From a penetration tester’s perspective, SQL Injection (SQLi) remains one of the most critical attack vectors against web applications. Among these, “UNION-based SQL injection”—which exploits the UNION operator—is a powerful technique that allows attackers to directly extract arbitrary information from within the database.
In this article, we’ll explain how attackers subvert the specification of UNION to compromise systems, and discuss robust countermeasures against it from a design level.
The Basics of UNION and Attack Prerequisites
Fundamentally, the UNION operator is used to combine the results of two or more SELECT statements into a single result set. For example, it is used when you want to list both customer and employee data together.
SELECT first_name, city FROM customers
UNION
SELECT first_name, city FROM employees;
For an attacker to exploit this UNION to exfiltrate data from another table (e.g., a user information table), they must overcome two strict prerequisites:
- Matching Column Count: The number of columns returned by the original query must exactly match the number of columns returned by the injected
UNIONquery. - Data Type Compatibility: The data types of each corresponding column must be compatible.
As a foothold to infiltrate the system, attackers typically begin by identifying (enumerating) the column count and data types of the backend query. They achieve this using techniques like iteratively increasing the ORDER BY clause or injecting NULL values (e.g., UNION SELECT NULL, NULL--).
Real-World Attack Scenario: Data Exfiltration
Consider a vulnerable scenario where an application dynamically constructs an SQL query without properly handling user input.
Vulnerable Backend Query:
SELECT * FROM users WHERE username = '$user_input' AND password = '$password_input'
Suppose the attacker submits the following payload into the username input field:
' UNION SELECT username, password FROM administrators --
If the application expands this input directly via string concatenation, the query is transformed as follows:
SELECT * FROM users WHERE username = '' UNION SELECT username, password FROM administrators -- ' AND password = '$password_input'
Anatomy of the Payload (What is happening?)
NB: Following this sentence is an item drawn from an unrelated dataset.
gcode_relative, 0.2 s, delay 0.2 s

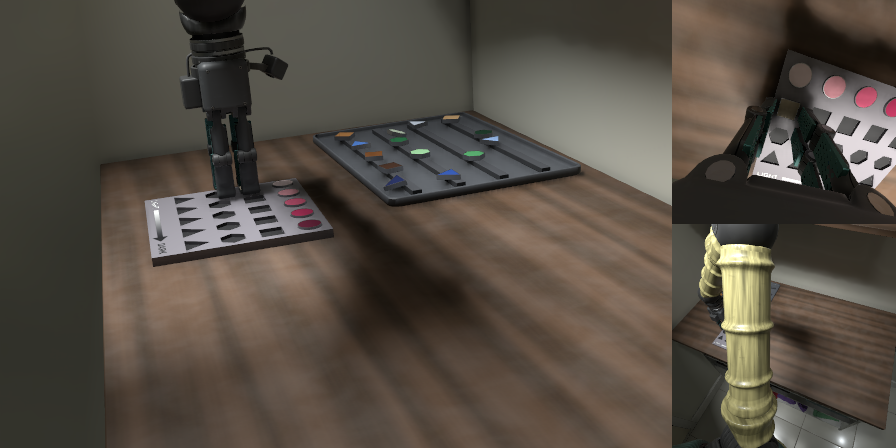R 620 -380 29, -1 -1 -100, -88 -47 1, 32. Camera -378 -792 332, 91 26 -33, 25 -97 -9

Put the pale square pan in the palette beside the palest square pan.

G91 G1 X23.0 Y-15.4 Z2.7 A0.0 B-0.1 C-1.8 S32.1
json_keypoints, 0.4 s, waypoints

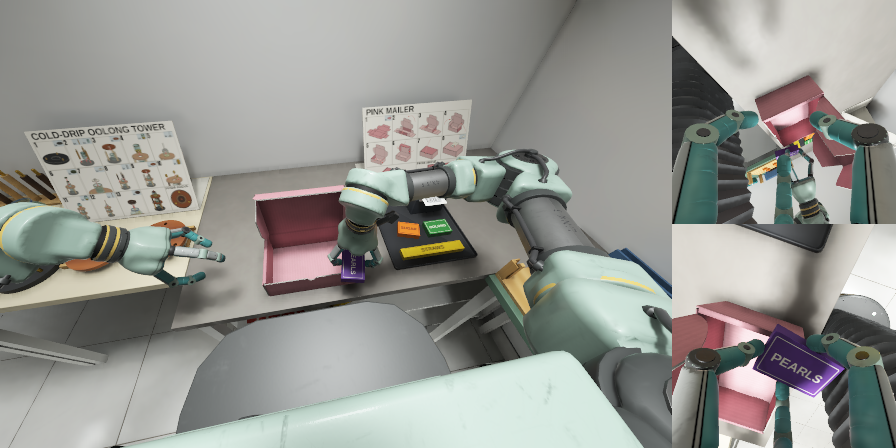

username = ''typically refers to a non-existent user, so the firstSELECTreturns an empty result (the goal is to exclude the original query’s results and display only the attacker’s desired data).- The second
SELECTfollowing theUNIONjoins the usernames and passwords from theadministratorstable to the query result, outputting them directly to the frontend. - The
--(or#) at the end of the line is the SQL comment syntax, which nullifies all subsequent query logic (such as the password validation) by treating it as a comment.
In advanced attacks, the attacker then exploits this further by querying information_schema (the table holding database metadata) to enumerate all system structures, table names, and column names across the database, aiming for total system compromise.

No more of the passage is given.